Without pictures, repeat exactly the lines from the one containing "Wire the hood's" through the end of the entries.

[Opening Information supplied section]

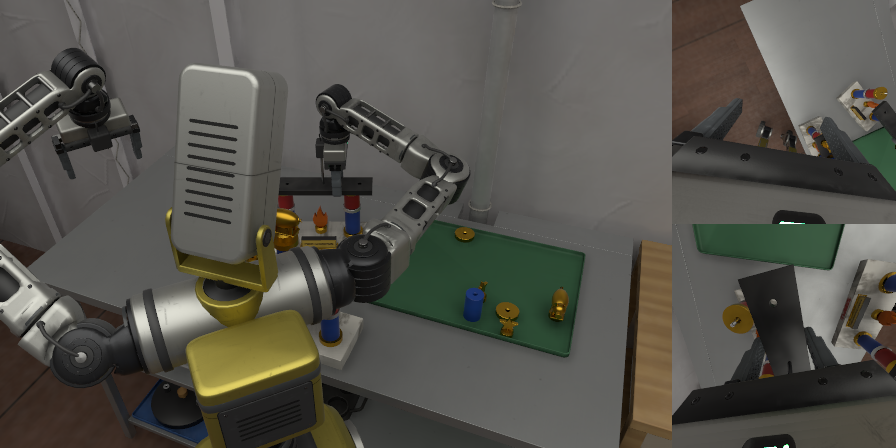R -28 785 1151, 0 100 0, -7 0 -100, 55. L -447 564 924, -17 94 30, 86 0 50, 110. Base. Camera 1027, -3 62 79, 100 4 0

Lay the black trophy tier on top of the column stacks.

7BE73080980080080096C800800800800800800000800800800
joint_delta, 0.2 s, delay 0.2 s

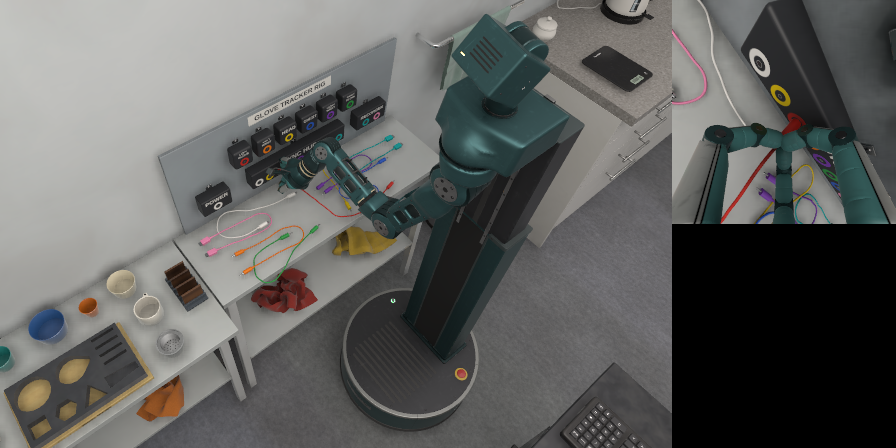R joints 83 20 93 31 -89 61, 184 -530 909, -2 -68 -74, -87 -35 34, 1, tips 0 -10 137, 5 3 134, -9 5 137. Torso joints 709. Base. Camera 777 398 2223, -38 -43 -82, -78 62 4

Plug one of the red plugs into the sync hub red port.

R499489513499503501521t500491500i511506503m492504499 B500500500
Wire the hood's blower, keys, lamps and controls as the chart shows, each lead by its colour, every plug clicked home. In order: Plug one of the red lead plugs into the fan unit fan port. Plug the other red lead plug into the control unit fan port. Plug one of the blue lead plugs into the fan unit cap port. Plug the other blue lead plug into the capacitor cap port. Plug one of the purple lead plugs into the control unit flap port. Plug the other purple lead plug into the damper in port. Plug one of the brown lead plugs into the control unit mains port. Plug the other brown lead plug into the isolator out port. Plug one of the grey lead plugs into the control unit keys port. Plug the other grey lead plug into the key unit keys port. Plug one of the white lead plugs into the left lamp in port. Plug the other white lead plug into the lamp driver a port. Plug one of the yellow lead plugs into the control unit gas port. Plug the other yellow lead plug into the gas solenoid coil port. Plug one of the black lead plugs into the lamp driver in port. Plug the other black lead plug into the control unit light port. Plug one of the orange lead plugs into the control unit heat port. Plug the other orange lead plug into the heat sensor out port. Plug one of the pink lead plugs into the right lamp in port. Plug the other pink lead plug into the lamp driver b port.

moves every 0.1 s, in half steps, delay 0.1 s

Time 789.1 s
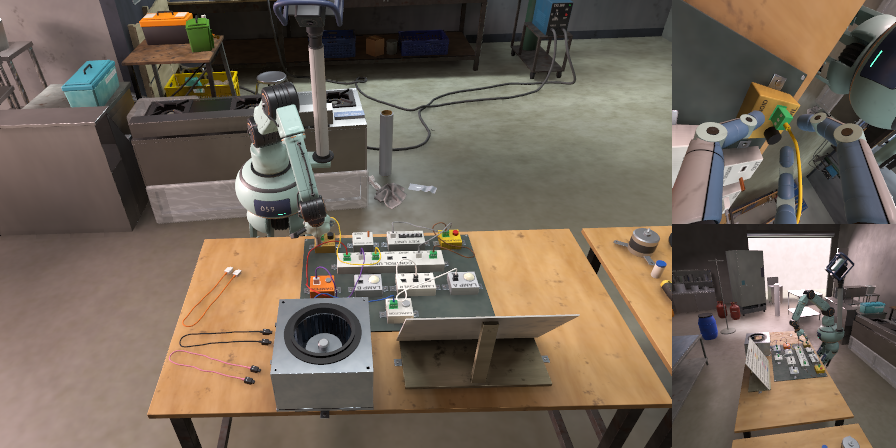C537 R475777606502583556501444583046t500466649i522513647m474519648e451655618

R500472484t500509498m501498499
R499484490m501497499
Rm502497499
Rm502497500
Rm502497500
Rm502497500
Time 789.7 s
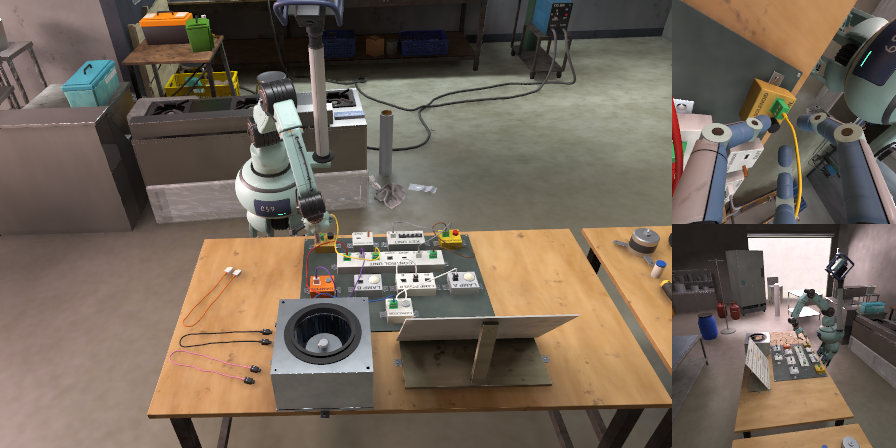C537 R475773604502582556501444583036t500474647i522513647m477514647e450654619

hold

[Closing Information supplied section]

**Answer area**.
Wire the hood's blower, keys, lamps and controls as the chart shows, each lead by its colour, every plug clicked home. In order: Plug one of the red lead plugs into the fan unit fan port. Plug the other red lead plug into the control unit fan port. Plug one of the blue lead plugs into the fan unit cap port. Plug the other blue lead plug into the capacitor cap port. Plug one of the purple lead plugs into the control unit flap port. Plug the other purple lead plug into the damper in port. Plug one of the brown lead plugs into the control unit mains port. Plug the other brown lead plug into the isolator out port. Plug one of the grey lead plugs into the control unit keys port. Plug the other grey lead plug into the key unit keys port. Plug one of the white lead plugs into the left lamp in port. Plug the other white lead plug into the lamp driver a port. Plug one of the yellow lead plugs into the control unit gas port. Plug the other yellow lead plug into the gas solenoid coil port. Plug one of the black lead plugs into the lamp driver in port. Plug the other black lead plug into the control unit light port. Plug one of the orange lead plugs into the control unit heat port. Plug the other orange lead plug into the heat sensor out port. Plug one of the pink lead plugs into the right lamp in port. Plug the other pink lead plug into the lamp driver b port.

moves every 0.1 s, in half steps, delay 0.1 s

Time 789.1 s
C537 R475777606502583556501444583046t500466649i522513647m474519648e451655618

R500472484t500509498m501498499
R499484490m501497499
Rm502497499
Rm502497500
Rm502497500
Rm502497500
Time 789.7 s
C537 R475773604502582556501444583036t500474647i522513647m477514647e450654619

hold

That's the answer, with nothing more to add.